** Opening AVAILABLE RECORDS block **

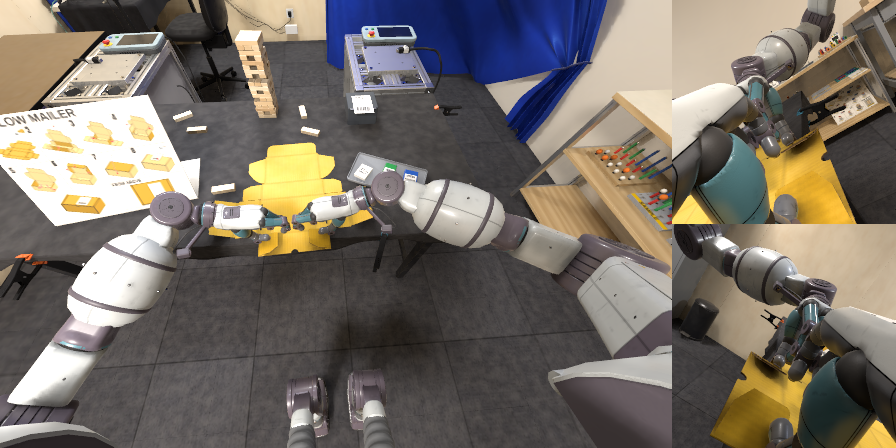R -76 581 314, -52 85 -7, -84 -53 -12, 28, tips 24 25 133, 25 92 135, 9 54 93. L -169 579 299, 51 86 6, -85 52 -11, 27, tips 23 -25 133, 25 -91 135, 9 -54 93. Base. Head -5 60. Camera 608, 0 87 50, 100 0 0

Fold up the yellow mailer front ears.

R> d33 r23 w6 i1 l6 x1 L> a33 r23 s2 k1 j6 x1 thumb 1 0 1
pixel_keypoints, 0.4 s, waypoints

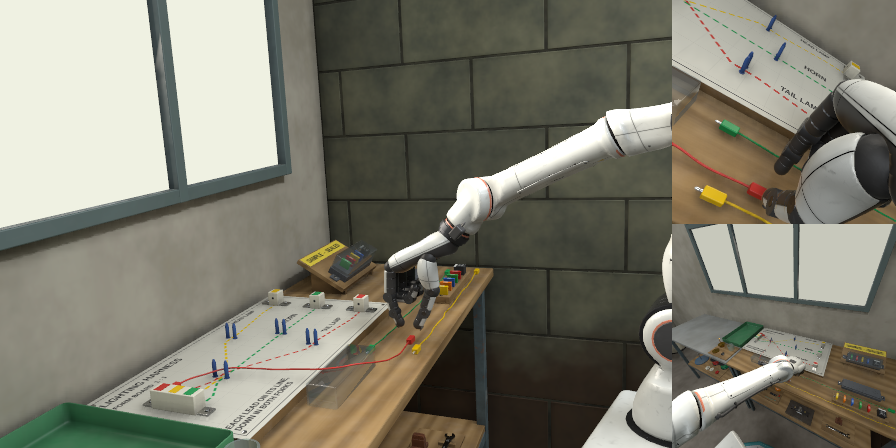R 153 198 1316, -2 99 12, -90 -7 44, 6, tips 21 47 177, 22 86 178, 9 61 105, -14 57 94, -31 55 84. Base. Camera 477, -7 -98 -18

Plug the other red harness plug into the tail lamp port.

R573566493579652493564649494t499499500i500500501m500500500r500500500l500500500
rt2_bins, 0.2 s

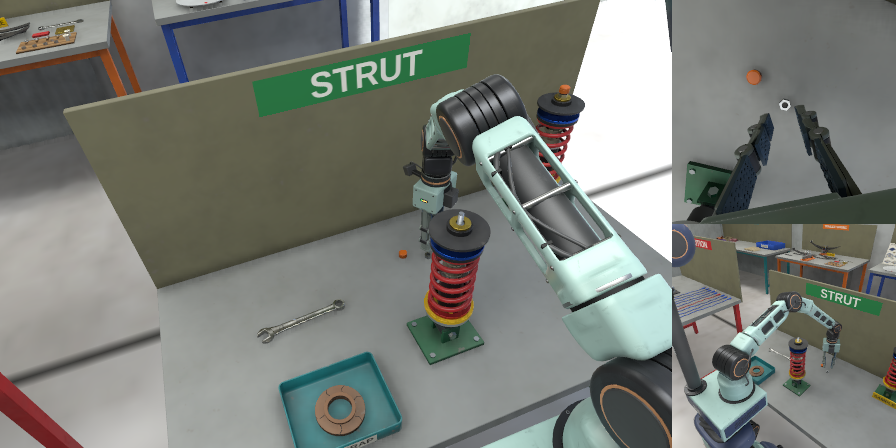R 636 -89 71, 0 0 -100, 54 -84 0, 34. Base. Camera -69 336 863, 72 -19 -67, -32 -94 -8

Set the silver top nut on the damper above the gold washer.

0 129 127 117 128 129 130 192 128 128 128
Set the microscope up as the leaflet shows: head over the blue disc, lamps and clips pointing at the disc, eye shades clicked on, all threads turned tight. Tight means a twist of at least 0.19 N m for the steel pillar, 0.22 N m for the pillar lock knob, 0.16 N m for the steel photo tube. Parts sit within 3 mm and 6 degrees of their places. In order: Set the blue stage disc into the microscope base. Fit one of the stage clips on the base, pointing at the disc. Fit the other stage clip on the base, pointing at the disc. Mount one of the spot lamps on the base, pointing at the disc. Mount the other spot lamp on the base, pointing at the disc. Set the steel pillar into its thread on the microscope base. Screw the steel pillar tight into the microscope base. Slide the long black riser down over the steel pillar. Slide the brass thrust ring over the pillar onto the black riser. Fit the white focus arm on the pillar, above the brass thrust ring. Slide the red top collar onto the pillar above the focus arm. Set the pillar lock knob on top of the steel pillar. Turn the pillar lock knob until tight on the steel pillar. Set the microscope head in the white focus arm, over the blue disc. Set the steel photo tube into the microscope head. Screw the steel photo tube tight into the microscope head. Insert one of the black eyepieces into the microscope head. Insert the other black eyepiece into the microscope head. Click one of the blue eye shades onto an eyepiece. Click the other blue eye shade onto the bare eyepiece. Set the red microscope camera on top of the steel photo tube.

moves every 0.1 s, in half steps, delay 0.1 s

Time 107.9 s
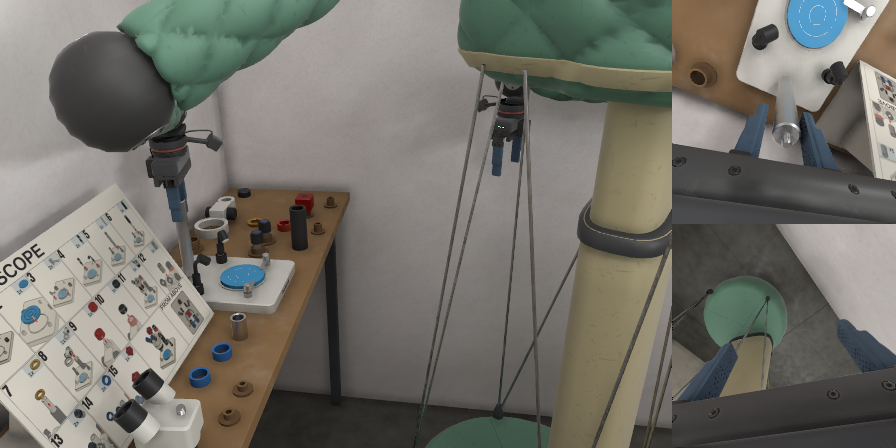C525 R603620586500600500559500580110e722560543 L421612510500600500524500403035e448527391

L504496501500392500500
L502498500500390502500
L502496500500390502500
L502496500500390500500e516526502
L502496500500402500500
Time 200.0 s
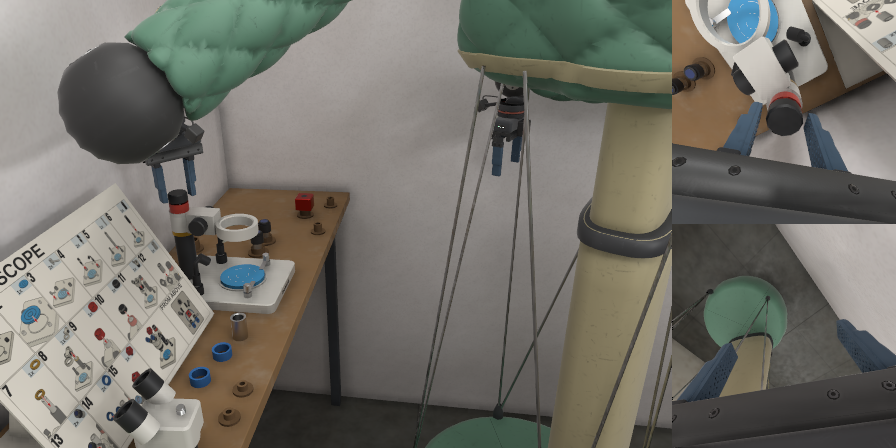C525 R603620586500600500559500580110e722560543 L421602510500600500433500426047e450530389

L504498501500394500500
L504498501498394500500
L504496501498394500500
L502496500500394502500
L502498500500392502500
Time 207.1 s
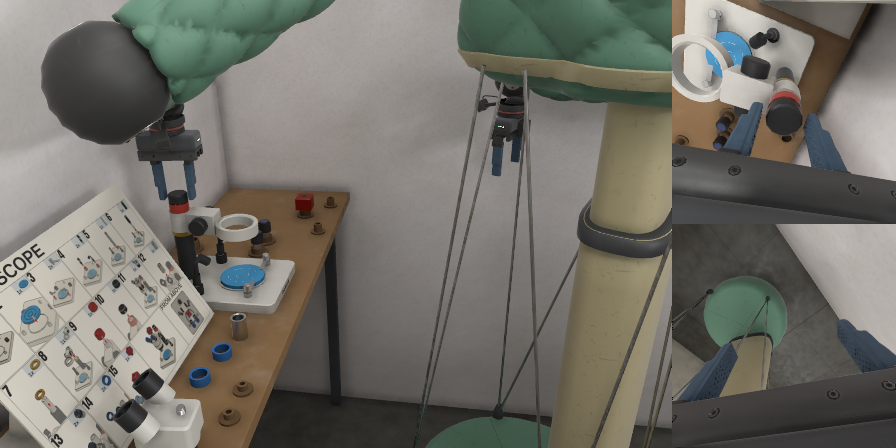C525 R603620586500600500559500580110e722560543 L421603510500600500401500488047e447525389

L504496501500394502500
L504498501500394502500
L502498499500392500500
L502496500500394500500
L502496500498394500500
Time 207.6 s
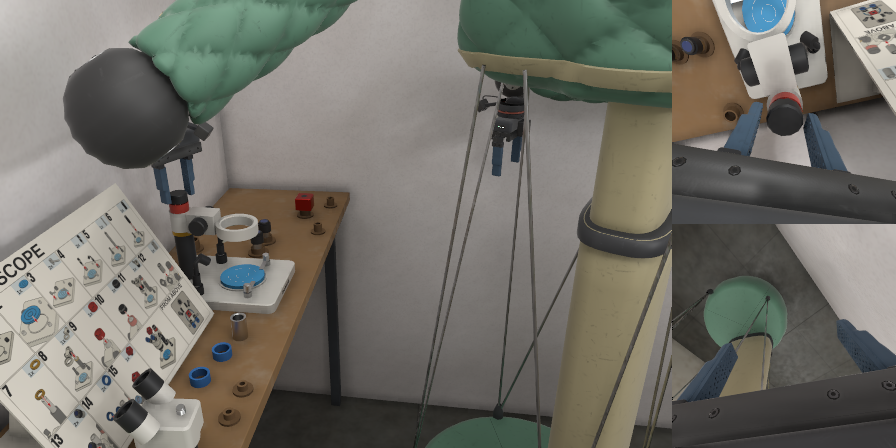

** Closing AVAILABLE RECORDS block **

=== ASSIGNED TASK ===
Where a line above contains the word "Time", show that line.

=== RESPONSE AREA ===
Time 107.9 s
Time 200.0 s
Time 207.1 s
Time 207.6 s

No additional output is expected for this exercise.